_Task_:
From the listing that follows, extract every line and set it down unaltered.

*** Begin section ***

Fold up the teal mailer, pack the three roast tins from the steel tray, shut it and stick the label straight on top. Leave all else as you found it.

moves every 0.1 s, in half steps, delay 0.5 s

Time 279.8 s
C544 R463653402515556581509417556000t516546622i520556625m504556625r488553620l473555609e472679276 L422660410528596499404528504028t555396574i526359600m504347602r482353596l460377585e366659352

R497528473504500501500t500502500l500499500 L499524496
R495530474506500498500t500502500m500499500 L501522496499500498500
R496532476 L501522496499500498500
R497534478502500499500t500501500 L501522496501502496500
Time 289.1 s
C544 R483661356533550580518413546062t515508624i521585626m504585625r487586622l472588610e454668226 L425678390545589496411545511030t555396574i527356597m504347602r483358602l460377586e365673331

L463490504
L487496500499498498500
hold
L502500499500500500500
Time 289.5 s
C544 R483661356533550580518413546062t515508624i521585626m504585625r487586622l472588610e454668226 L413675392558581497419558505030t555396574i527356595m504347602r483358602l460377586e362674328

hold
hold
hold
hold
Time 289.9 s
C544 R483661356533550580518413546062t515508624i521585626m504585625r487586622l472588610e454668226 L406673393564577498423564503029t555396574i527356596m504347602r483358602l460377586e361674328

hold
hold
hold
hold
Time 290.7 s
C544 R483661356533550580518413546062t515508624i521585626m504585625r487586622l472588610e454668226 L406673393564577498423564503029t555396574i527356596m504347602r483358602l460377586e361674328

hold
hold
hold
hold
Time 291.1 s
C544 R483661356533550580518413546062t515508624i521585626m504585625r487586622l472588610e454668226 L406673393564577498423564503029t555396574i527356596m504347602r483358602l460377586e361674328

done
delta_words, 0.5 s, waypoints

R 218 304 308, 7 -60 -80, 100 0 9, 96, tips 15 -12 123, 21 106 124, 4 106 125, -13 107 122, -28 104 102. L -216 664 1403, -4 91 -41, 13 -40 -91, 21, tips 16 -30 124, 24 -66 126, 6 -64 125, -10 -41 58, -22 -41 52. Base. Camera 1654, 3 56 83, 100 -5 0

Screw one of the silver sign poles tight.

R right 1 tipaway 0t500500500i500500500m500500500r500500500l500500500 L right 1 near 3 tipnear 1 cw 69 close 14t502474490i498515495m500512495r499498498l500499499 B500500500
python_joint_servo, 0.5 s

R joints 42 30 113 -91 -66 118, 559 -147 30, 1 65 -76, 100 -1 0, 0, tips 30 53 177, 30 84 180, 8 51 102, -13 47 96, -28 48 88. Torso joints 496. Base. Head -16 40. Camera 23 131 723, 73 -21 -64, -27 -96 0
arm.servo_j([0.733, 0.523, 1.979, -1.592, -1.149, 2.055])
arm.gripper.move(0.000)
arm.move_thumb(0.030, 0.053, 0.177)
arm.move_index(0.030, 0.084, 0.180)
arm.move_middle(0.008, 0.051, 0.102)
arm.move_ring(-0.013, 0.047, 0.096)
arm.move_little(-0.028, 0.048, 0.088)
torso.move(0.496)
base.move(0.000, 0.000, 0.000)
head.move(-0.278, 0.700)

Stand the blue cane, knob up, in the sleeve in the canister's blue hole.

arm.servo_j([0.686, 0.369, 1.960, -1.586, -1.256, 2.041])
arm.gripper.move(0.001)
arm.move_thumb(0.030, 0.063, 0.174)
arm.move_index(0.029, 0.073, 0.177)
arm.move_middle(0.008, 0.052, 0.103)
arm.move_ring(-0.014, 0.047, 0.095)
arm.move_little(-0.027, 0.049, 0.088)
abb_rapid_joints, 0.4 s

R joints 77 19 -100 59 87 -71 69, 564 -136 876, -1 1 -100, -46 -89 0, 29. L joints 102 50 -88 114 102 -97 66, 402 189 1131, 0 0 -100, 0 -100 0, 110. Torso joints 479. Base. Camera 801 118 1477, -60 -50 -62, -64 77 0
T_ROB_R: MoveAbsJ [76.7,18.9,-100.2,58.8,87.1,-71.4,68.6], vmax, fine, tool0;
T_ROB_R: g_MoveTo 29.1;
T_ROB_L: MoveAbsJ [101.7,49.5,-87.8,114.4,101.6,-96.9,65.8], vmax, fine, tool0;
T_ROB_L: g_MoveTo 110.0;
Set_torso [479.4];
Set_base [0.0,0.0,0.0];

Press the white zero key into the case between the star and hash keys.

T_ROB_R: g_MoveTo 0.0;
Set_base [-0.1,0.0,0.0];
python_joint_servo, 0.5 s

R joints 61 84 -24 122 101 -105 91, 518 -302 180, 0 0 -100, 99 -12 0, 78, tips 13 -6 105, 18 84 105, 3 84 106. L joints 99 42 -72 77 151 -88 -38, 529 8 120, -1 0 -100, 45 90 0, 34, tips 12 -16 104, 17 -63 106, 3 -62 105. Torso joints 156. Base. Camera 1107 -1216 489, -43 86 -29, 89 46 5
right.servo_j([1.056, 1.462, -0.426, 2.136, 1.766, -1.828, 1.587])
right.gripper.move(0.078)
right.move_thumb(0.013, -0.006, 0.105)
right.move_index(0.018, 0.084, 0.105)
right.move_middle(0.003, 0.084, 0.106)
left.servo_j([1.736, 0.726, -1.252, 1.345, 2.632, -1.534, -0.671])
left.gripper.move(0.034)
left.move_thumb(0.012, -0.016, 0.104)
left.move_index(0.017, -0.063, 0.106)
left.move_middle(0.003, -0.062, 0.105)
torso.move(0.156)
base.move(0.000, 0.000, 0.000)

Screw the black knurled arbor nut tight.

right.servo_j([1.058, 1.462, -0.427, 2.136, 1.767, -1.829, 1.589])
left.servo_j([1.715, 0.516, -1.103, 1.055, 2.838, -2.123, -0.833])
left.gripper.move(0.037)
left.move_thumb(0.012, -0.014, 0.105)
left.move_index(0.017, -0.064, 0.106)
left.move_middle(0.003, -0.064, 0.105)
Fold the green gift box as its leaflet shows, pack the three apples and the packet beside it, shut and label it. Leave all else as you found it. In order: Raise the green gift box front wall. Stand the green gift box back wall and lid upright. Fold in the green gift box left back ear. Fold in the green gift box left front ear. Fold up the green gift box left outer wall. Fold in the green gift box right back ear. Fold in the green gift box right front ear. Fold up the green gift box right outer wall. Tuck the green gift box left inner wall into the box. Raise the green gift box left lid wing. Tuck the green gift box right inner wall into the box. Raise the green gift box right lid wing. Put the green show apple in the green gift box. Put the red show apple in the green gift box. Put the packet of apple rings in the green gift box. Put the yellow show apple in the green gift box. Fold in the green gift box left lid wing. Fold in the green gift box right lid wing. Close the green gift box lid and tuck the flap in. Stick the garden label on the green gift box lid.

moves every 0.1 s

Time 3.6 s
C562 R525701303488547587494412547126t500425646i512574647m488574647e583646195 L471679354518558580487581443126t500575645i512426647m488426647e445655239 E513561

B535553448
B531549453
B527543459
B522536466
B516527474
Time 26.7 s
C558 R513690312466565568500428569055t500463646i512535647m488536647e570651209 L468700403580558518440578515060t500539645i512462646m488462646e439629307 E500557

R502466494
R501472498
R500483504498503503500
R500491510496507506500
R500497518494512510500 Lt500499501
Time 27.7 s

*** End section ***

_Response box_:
Fold up the teal mailer, pack the three roast tins from the steel tray, shut it and stick the label straight on top. Leave all else as you found it.

moves every 0.1 s, in half steps, delay 0.5 s

Time 279.8 s
C544 R463653402515556581509417556000t516546622i520556625m504556625r488553620l473555609e472679276 L422660410528596499404528504028t555396574i526359600m504347602r482353596l460377585e366659352

R497528473504500501500t500502500l500499500 L499524496
R495530474506500498500t500502500m500499500 L501522496499500498500
R496532476 L501522496499500498500
R497534478502500499500t500501500 L501522496501502496500
Time 289.1 s
C544 R483661356533550580518413546062t515508624i521585626m504585625r487586622l472588610e454668226 L425678390545589496411545511030t555396574i527356597m504347602r483358602l460377586e365673331

L463490504
L487496500499498498500
hold
L502500499500500500500
Time 289.5 s
C544 R483661356533550580518413546062t515508624i521585626m504585625r487586622l472588610e454668226 L413675392558581497419558505030t555396574i527356595m504347602r483358602l460377586e362674328

hold
hold
hold
hold
Time 289.9 s
C544 R483661356533550580518413546062t515508624i521585626m504585625r487586622l472588610e454668226 L406673393564577498423564503029t555396574i527356596m504347602r483358602l460377586e361674328

hold
hold
hold
hold
Time 290.7 s
C544 R483661356533550580518413546062t515508624i521585626m504585625r487586622l472588610e454668226 L406673393564577498423564503029t555396574i527356596m504347602r483358602l460377586e361674328

hold
hold
hold
hold
Time 291.1 s
C544 R483661356533550580518413546062t515508624i521585626m504585625r487586622l472588610e454668226 L406673393564577498423564503029t555396574i527356596m504347602r483358602l460377586e361674328

done
delta_words, 0.5 s, waypoints

R 218 304 308, 7 -60 -80, 100 0 9, 96, tips 15 -12 123, 21 106 124, 4 106 125, -13 107 122, -28 104 102. L -216 664 1403, -4 91 -41, 13 -40 -91, 21, tips 16 -30 124, 24 -66 126, 6 -64 125, -10 -41 58, -22 -41 52. Base. Camera 1654, 3 56 83, 100 -5 0

Screw one of the silver sign poles tight.

R right 1 tipaway 0t500500500i500500500m500500500r500500500l500500500 L right 1 near 3 tipnear 1 cw 69 close 14t502474490i498515495m500512495r499498498l500499499 B500500500
python_joint_servo, 0.5 s

R joints 42 30 113 -91 -66 118, 559 -147 30, 1 65 -76, 100 -1 0, 0, tips 30 53 177, 30 84 180, 8 51 102, -13 47 96, -28 48 88. Torso joints 496. Base. Head -16 40. Camera 23 131 723, 73 -21 -64, -27 -96 0
arm.servo_j([0.733, 0.523, 1.979, -1.592, -1.149, 2.055])
arm.gripper.move(0.000)
arm.move_thumb(0.030, 0.053, 0.177)
arm.move_index(0.030, 0.084, 0.180)
arm.move_middle(0.008, 0.051, 0.102)
arm.move_ring(-0.013, 0.047, 0.096)
arm.move_little(-0.028, 0.048, 0.088)
torso.move(0.496)
base.move(0.000, 0.000, 0.000)
head.move(-0.278, 0.700)

Stand the blue cane, knob up, in the sleeve in the canister's blue hole.

arm.servo_j([0.686, 0.369, 1.960, -1.586, -1.256, 2.041])
arm.gripper.move(0.001)
arm.move_thumb(0.030, 0.063, 0.174)
arm.move_index(0.029, 0.073, 0.177)
arm.move_middle(0.008, 0.052, 0.103)
arm.move_ring(-0.014, 0.047, 0.095)
arm.move_little(-0.027, 0.049, 0.088)
abb_rapid_joints, 0.4 s

R joints 77 19 -100 59 87 -71 69, 564 -136 876, -1 1 -100, -46 -89 0, 29. L joints 102 50 -88 114 102 -97 66, 402 189 1131, 0 0 -100, 0 -100 0, 110. Torso joints 479. Base. Camera 801 118 1477, -60 -50 -62, -64 77 0
T_ROB_R: MoveAbsJ [76.7,18.9,-100.2,58.8,87.1,-71.4,68.6], vmax, fine, tool0;
T_ROB_R: g_MoveTo 29.1;
T_ROB_L: MoveAbsJ [101.7,49.5,-87.8,114.4,101.6,-96.9,65.8], vmax, fine, tool0;
T_ROB_L: g_MoveTo 110.0;
Set_torso [479.4];
Set_base [0.0,0.0,0.0];

Press the white zero key into the case between the star and hash keys.

T_ROB_R: g_MoveTo 0.0;
Set_base [-0.1,0.0,0.0];
python_joint_servo, 0.5 s

R joints 61 84 -24 122 101 -105 91, 518 -302 180, 0 0 -100, 99 -12 0, 78, tips 13 -6 105, 18 84 105, 3 84 106. L joints 99 42 -72 77 151 -88 -38, 529 8 120, -1 0 -100, 45 90 0, 34, tips 12 -16 104, 17 -63 106, 3 -62 105. Torso joints 156. Base. Camera 1107 -1216 489, -43 86 -29, 89 46 5
right.servo_j([1.056, 1.462, -0.426, 2.136, 1.766, -1.828, 1.587])
right.gripper.move(0.078)
right.move_thumb(0.013, -0.006, 0.105)
right.move_index(0.018, 0.084, 0.105)
right.move_middle(0.003, 0.084, 0.106)
left.servo_j([1.736, 0.726, -1.252, 1.345, 2.632, -1.534, -0.671])
left.gripper.move(0.034)
left.move_thumb(0.012, -0.016, 0.104)
left.move_index(0.017, -0.063, 0.106)
left.move_middle(0.003, -0.062, 0.105)
torso.move(0.156)
base.move(0.000, 0.000, 0.000)

Screw the black knurled arbor nut tight.

right.servo_j([1.058, 1.462, -0.427, 2.136, 1.767, -1.829, 1.589])
left.servo_j([1.715, 0.516, -1.103, 1.055, 2.838, -2.123, -0.833])
left.gripper.move(0.037)
left.move_thumb(0.012, -0.014, 0.105)
left.move_index(0.017, -0.064, 0.106)
left.move_middle(0.003, -0.064, 0.105)
Fold the green gift box as its leaflet shows, pack the three apples and the packet beside it, shut and label it. Leave all else as you found it. In order: Raise the green gift box front wall. Stand the green gift box back wall and lid upright. Fold in the green gift box left back ear. Fold in the green gift box left front ear. Fold up the green gift box left outer wall. Fold in the green gift box right back ear. Fold in the green gift box right front ear. Fold up the green gift box right outer wall. Tuck the green gift box left inner wall into the box. Raise the green gift box left lid wing. Tuck the green gift box right inner wall into the box. Raise the green gift box right lid wing. Put the green show apple in the green gift box. Put the red show apple in the green gift box. Put the packet of apple rings in the green gift box. Put the yellow show apple in the green gift box. Fold in the green gift box left lid wing. Fold in the green gift box right lid wing. Close the green gift box lid and tuck the flap in. Stick the garden label on the green gift box lid.

moves every 0.1 s

Time 3.6 s
C562 R525701303488547587494412547126t500425646i512574647m488574647e583646195 L471679354518558580487581443126t500575645i512426647m488426647e445655239 E513561

B535553448
B531549453
B527543459
B522536466
B516527474
Time 26.7 s
C558 R513690312466565568500428569055t500463646i512535647m488536647e570651209 L468700403580558518440578515060t500539645i512462646m488462646e439629307 E500557

R502466494
R501472498
R500483504498503503500
R500491510496507506500
R500497518494512510500 Lt500499501
Time 27.7 s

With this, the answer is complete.